Jaime King On Why 'Bitch' — The Sundance Movie About A Woman Who Thinks She's A Dog — Is Actually Universally Relatable
If I told you that while watching a film about a woman who thinks she's a dog might make you reflect on your own life, you'd probably think I worked for the marketing department at a major movie studio releasing some new, zany kids movie, in which a big name actress plays a mom who finds out what it's like to be the family pet. However, Marianna Palka's Bitch, inspired by a real life case study of a woman who behaved as if she was a wild dog, couldn't be further from that. And according to Jaime King, one of the stars of the film, this outlandish story is actually steeped in emotions that are completely universal.

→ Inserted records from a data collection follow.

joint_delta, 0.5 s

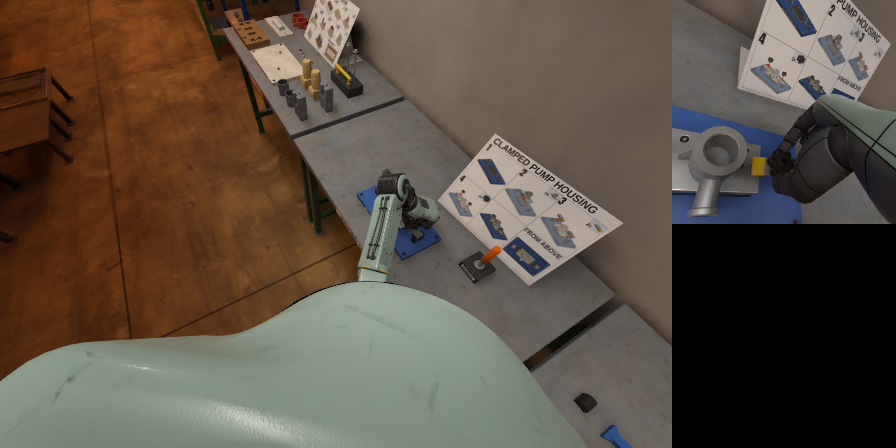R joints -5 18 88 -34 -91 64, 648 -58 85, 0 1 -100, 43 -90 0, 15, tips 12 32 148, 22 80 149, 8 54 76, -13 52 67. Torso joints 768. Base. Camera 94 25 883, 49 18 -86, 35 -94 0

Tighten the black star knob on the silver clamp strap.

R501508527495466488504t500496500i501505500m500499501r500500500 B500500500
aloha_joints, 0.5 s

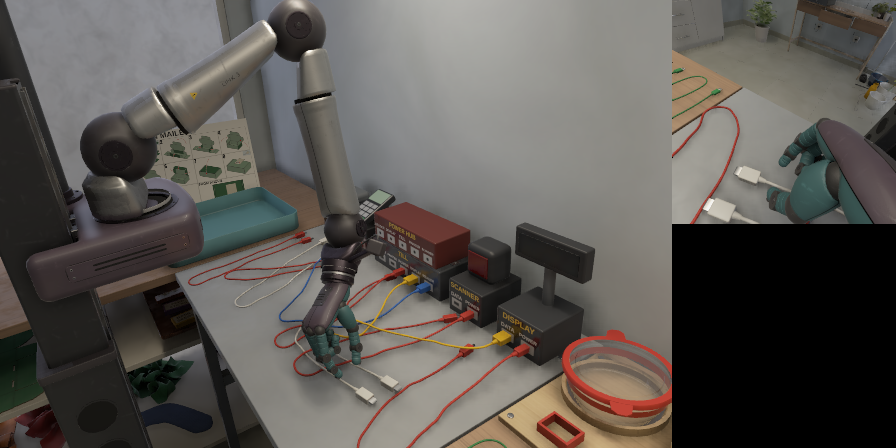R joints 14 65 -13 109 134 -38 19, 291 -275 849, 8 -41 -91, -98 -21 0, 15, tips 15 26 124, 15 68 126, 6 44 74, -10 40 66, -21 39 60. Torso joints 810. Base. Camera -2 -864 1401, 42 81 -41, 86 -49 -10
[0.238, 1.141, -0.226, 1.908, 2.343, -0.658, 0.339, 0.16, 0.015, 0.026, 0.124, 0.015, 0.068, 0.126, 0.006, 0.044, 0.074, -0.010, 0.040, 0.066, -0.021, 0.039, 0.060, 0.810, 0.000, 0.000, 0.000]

"I really understood [the film] because probably my greatest fear that I still have to this very day, that sometimes it will just pop up in my brain and I’ll think 'Oh my god, what if I never really manifest my dream," she says, sitting on a cozy couch in one of the Sundance Festival's many press lounges on a snowy Sunday.

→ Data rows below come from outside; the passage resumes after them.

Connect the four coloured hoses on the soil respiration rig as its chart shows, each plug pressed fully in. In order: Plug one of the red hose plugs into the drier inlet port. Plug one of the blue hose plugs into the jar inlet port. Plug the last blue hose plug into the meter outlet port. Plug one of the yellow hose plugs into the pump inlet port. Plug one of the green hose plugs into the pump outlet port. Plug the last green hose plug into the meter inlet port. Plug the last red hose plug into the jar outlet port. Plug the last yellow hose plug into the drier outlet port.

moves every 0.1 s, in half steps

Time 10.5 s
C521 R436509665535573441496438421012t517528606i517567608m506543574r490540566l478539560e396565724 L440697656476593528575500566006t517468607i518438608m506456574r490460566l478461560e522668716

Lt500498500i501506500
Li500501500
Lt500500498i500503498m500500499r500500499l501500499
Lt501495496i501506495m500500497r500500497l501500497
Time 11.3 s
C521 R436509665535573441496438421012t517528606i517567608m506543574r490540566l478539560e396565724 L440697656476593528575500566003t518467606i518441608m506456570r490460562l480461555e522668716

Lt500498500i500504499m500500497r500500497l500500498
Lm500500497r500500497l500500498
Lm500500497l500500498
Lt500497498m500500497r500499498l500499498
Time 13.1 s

While the main character of Bitch, Jill (Palka), isn't reaching for anything quite like King's career as an actress, she does seem to feel fear of never achieving happiness. The kind of pain that accompanies that fear of not getting what you want in life is what makes the film so universal, according to King.

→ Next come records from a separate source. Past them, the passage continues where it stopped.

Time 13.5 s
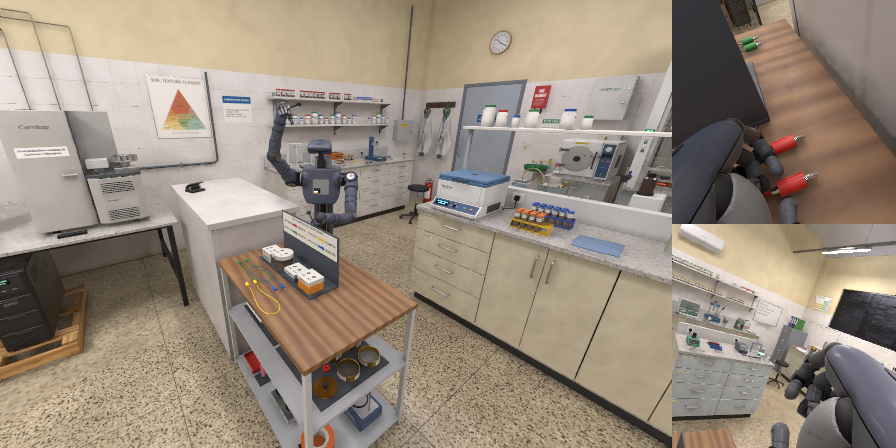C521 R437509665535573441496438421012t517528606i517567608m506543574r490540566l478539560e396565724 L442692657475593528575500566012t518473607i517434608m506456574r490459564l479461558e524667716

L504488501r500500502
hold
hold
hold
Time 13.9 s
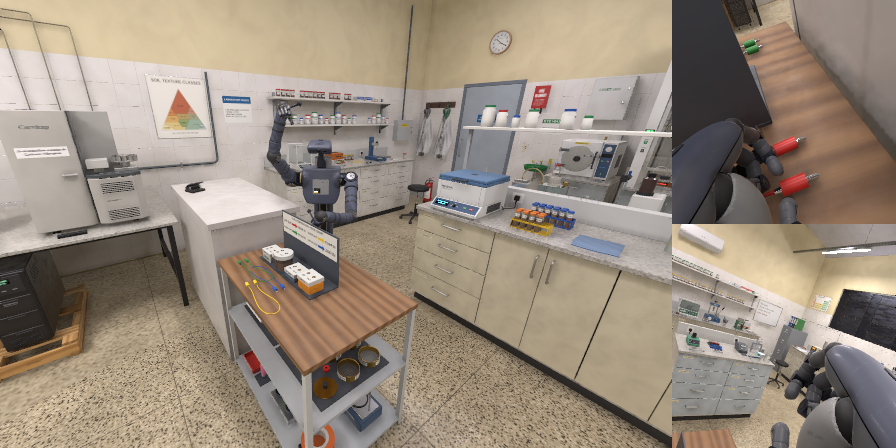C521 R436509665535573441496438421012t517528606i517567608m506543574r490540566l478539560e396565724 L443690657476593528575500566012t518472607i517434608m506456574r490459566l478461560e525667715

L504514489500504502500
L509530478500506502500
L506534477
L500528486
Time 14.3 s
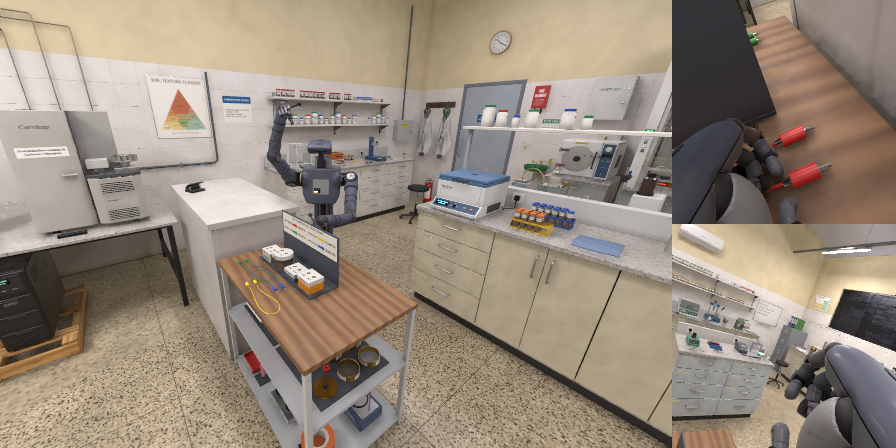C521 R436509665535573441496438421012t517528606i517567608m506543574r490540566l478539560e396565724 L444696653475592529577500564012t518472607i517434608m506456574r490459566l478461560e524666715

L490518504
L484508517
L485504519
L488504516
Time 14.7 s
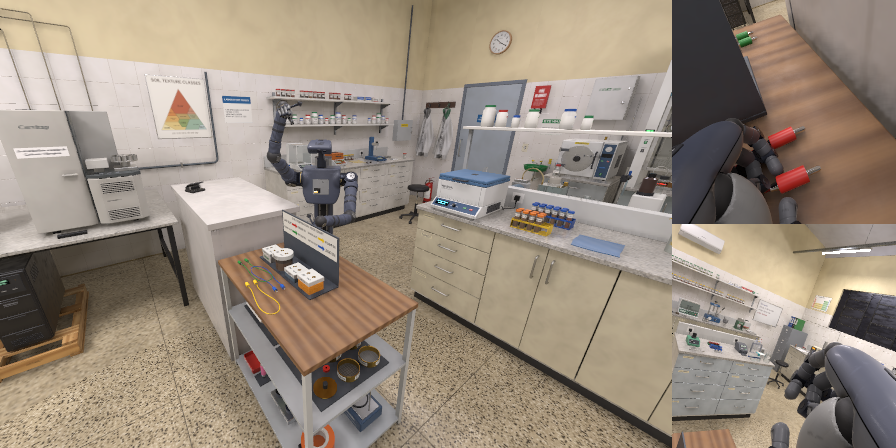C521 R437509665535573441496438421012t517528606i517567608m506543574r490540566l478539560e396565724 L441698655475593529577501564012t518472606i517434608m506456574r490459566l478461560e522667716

"There’s so much that you want to connect to and when you’re not connecting on that level it’s really painful," adds King. "... I have friends that never get what I think that they deserve as far as roles or ways to show their gifts, that have that pain. And I think accountants get that pain and housewives get that pain and we all experience the same pain ... it’s different because it looks different on the outside, but I think it really feels similar on the inside."
Jill clearly feels this pain in her daily life as a stay-at-home mom whose husband, Bill (Jason Ritter), dictates her every move and doesn't seem to truly see her. She's severely disconnected from Bill, and yet, because he's so demanding, completely under his thumb. There is a clear fear in Jill that she'll never be happy — especially considering that her husband asserts in the first few minutes of the film that she doesn't have time to test out her dream of learning to paint because, who would take care of their children? Moments like this stoke Jill's fear, which seems to lead directly to her psychotic break, in which she begins behaving like a wild canine. And while the metaphor seems rather obvious — Jill is treated like nothing more than her husband's pet, kept in his house all day with his kids, at the whim of his desires and his rules, so begins to act like one — Palka's unique execution, along with her startling performance as Jill, brings the point home.
Understanding the fears that drive Jill is essential for King, who plays Jill's sister who spends the film trying to care for and understand her sister while helping Jill's husband Bill fumble through his life without his wife — essentially fulfilling the role that drove Jill to take on her new persona.
"I think, ironically, [the film] just coincided with who I am as a human being and as a woman right now in my life where there are a lot of things that I feel helpless about," she says. "And then the other side comes up really fast and spikes up so much stronger than the helplessness that wants to act and do and it’s really strong and it’s really fierce and it’s relentless."
For Jill, that desire to act, of course, manifests itself in a rather unique way. While I doubt many people are about to have the same reaction to their own fears, audiences might just relate to Jill's feeling of helplessness. And when you look at the way so many people feel at the start of 2017 and thus the start of Donald Trump's presidency, that feeling of being trapped and hopeless and yet wanting to do something, anything to change the outcome of our futures is just about the most universal feeling around.